Personal information
- Full name: Robert Bolt
- Date of birth: 29 January 1912
- Place of birth: Lochgelly, Scotland
- Date of death: 1991 (aged 78–79)
- Place of death: Inverness, Scotland
- Position(s): Right half

Senior career*
- Years: Team / Apps / (Gls)
- –: Rosslyn Juniors
- 1933–1935: Heart of Midlothian / 1 / (0)
- 1934–1935: → Dunfermline Athletic (loan) / 21 / (0)
- 1935–1937: Dunfermline Athletic / 71 / (2)
- 1937–1939: Falkirk / 76 / (8)
- 1939–1944: Rangers / 0 / (0)
- 1944–1947: Third Lanark / 21 / (0)
- 1947–1948: Falkirk / 21 / (2)
- 1948–1952: Caledonian

International career
- 1940: Scotland (wartime) / 1 / (0)

= Bobby Bolt =

Scottish footballer (1912–1991)

Robert Bolt (29 January 1912 – 1991) was a Scottish footballer who played as a right half.

==Career==
Born in Lochgelly, Fife, Bolt began his professional career with Heart of Midlothian, then played for Dunfermline Athletic and Falkirk where he impressed sufficiently to be selected for a Scottish Football Association tour of North America in May 1939, following which he was recruited by Rangers, the defending national champions.

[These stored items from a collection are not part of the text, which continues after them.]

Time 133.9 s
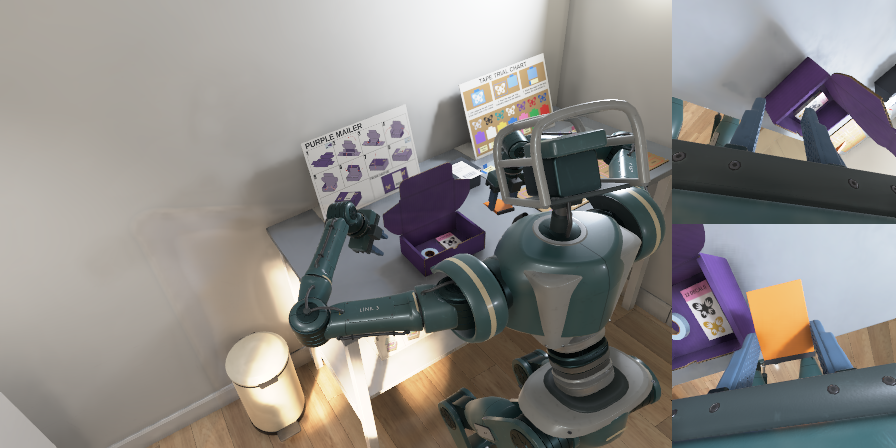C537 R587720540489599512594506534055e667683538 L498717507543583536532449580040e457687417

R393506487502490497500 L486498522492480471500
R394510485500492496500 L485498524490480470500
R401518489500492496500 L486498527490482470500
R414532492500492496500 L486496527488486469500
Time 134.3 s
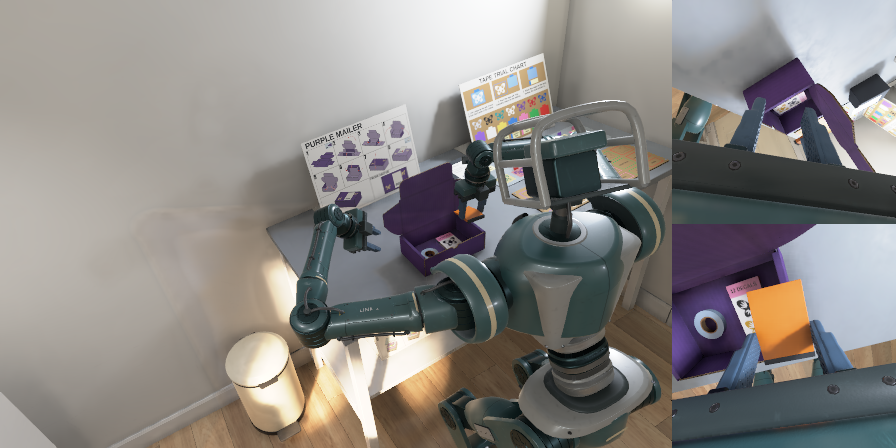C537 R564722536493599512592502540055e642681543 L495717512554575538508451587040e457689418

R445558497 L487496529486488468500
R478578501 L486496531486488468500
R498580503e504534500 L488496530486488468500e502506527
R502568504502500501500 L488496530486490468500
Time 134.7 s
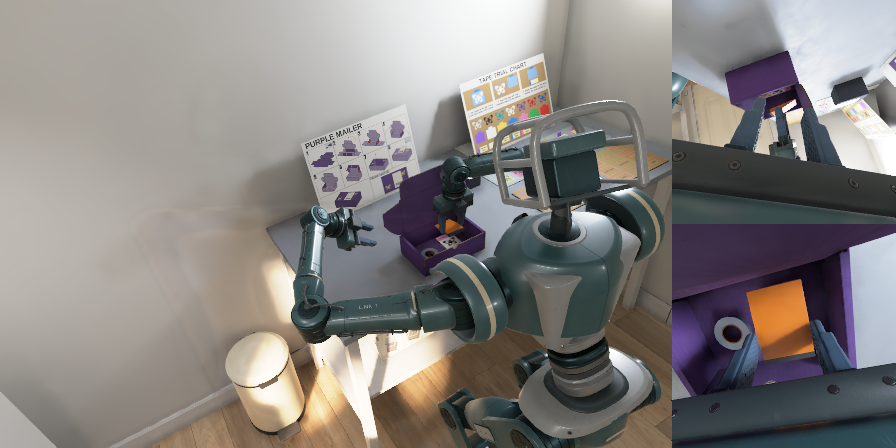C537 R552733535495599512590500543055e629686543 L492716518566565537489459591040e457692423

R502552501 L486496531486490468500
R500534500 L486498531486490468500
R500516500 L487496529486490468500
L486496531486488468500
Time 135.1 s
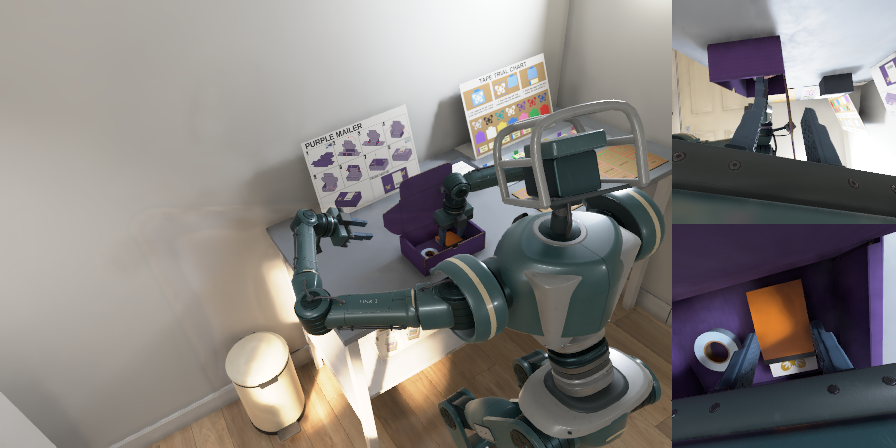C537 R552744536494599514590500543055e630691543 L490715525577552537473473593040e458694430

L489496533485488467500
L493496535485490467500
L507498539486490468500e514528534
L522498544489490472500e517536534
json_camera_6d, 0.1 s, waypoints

However, within months World War II broke out, rendering all his subsequent 79 appearances for the Gers unofficial. In that period he was selected for Scotland in an international against a League of Ireland XI in 1940, but would never receive a full cap for his country.

Bolt had also made wartime appearances for Third Lanark, and he remained with the south Glasgow club for one season upon the resumption of official competitions before returning to Falkirk for another year, during which he played in the Scottish League Cup Final defeat to East Fife.

Latterly he relocated to Inverness where he turned out for Caledonian in the Highland League and played against Dundee United in the Scottish Cup in January 1952, the day after his 40th birthday. His son, also Bobby, also played for the club.